God Helped Ted Cruz Fight Houston Mayor's Sermon Subpoenas, Cruz's Father Says

Texas Senator Ted Cruz
Texas Senator Ted Cruz speaks at the Conservative Political Action Conference (CPAC) at National Harbor in Maryland February 26, 2015. |

Speaking on a conservative radio talk show on Monday, the father of 2016 presidential candidate Ted Cruz explained how God helped his son and the pastors of Houston fight back against Houston Mayor Annise Parker's subpoena of five pastors' sermons relating to the city's transgender bathroom ordinance.

In discussing how federal, state and local governments are continuing to infringe upon religious speech and expression related to traditional marriage, Rafael Cruz told conservative radio host Joe Miller that more pastors and clergy need to take a bold stand against governments' attempts to limit religious freedom and urged religious leaders to fight to protect their "inalienable" rights.

As an example of how effective the church can be in leading protests in the public square, Cruz mentioned how religious leaders in Houston gathered at First Baptist Church after Houston Mayor Annise Parker subpoenaed the sermons of five pastors who were at the forefront of leading the petition against the city's transgender bathroom ordinance last October.

After the city passed the ordinance last May, an opposition force led by the five Houston pastors acquired more than enough signatures to put the new law on the ballot last November. However, Parker's office claimed that the signatures were invalid, therefore, she did not have to put the ordinance on the ballot, robbing the people of Houston from their opportunity to vote on the issue.

Pastor Rafael Cruz
Pastor Rafael Cruz, father of Senator Ted Cruz, speaks at the Family Leadership Summit in Ames, Iowa, August 9, 2014. The pro-family Iowa organization is hosting the event in conjunction with national partners Family Research Council Action and Citizens United. |

"That same day, my son, Ted, called his pastor at First Baptist Church in Houston and said, 'Pastor, I want to have a pastors' rally tomorrow [Oct. 16] at 11 o'clock. I would like to have it at our church to fight this outrageous decision by this mayor,'" Cruz quoted his son as saying. "And the pastor begins to laugh on the other side of the phone. My son says, 'Why are you laughing?' He says, 'You know Ted, about three months ago, about 50 pastors, we decided that we wanted to get together and pray for America and pray for our city and pray for our state and we have that prayer meeting scheduled for tomorrow at 10 o'clock in my office."
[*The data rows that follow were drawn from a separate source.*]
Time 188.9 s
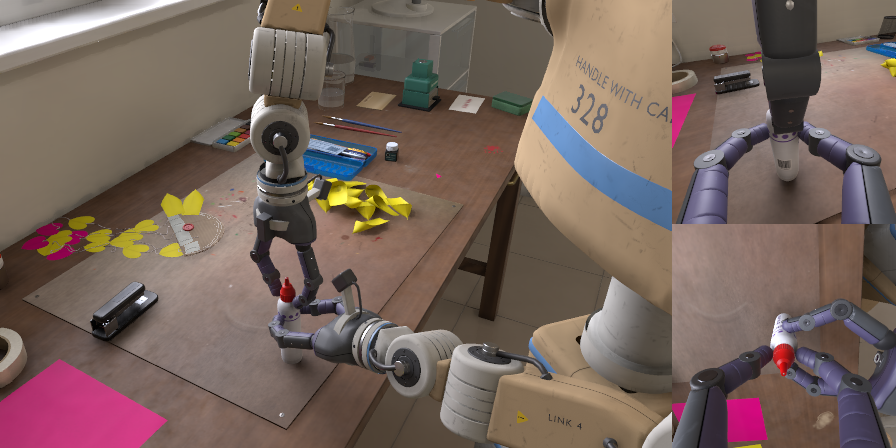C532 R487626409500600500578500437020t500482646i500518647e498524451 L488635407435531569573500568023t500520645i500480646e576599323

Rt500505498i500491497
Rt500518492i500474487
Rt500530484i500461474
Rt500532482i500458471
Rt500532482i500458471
Cruz further explained that his son showed up to the church at 10 a.m., where he and the area pastors' gathered in the pastors' office and prayed for over an hour. After the hour of prayer, a large crowd had gathered at the church ready to protest against the mayor.

"Then, they went down to the sanctuary and held this rally at 11 o'clock," Cruz said. "By that time, about 400 other people had gathered in the sanctuary, just pushing back. And all 50 of those pastors said, 'If we are asked for our sermons, we will not comply. The city has no right to violate our religious right.'"
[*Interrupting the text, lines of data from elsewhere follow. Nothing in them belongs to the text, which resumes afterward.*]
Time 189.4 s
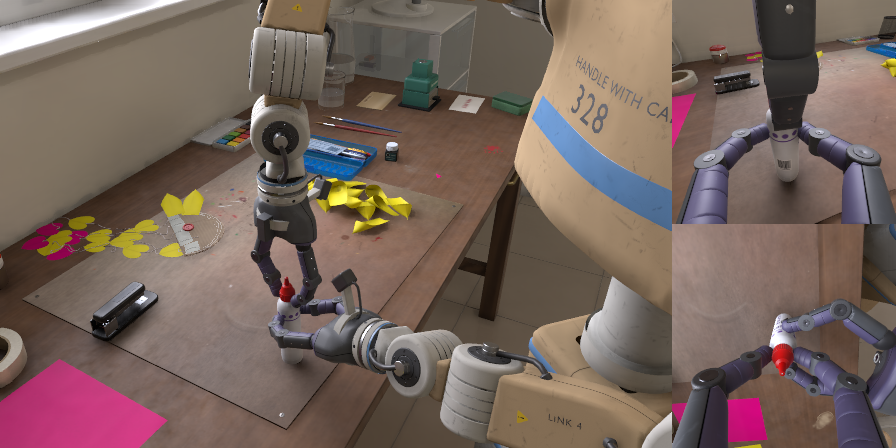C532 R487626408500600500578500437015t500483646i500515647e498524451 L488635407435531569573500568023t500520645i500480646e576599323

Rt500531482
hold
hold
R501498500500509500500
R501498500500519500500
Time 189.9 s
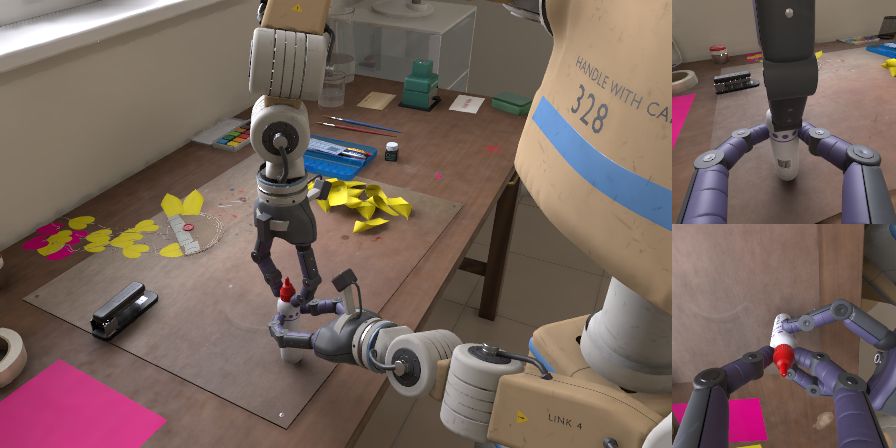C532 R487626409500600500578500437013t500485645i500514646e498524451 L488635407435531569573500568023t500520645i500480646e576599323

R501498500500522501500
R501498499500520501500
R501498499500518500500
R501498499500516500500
"I tell you, it is just such an inspirational story because it shows you how God works in the affairs of men," Cruz added.

Nearly two weeks after the rally, Parker dropped her subpoenas of the five Houston pastors' sermons and emails on Oct. 29.

"More and more pastors are going to have to take a stand and just say, 'If you are going to put me in jail, put me in jail, but I will not prostitute my religious freedom,'" Cruz asserted. "And, you know what? The mayor backed down from her demand of the sermons."

Miller reasoned that when religious leaders and activists rally against government crackdowns on religious freedom, that tends to force the governments to back down, just like the Mayor Parker did.

"The federal government will frequently, now you are talking about a local government, many times will back down in the face of people who demonstrating that they are committed to not obeying what they believe to be an unjust law in maintaining their freedom," Miller said.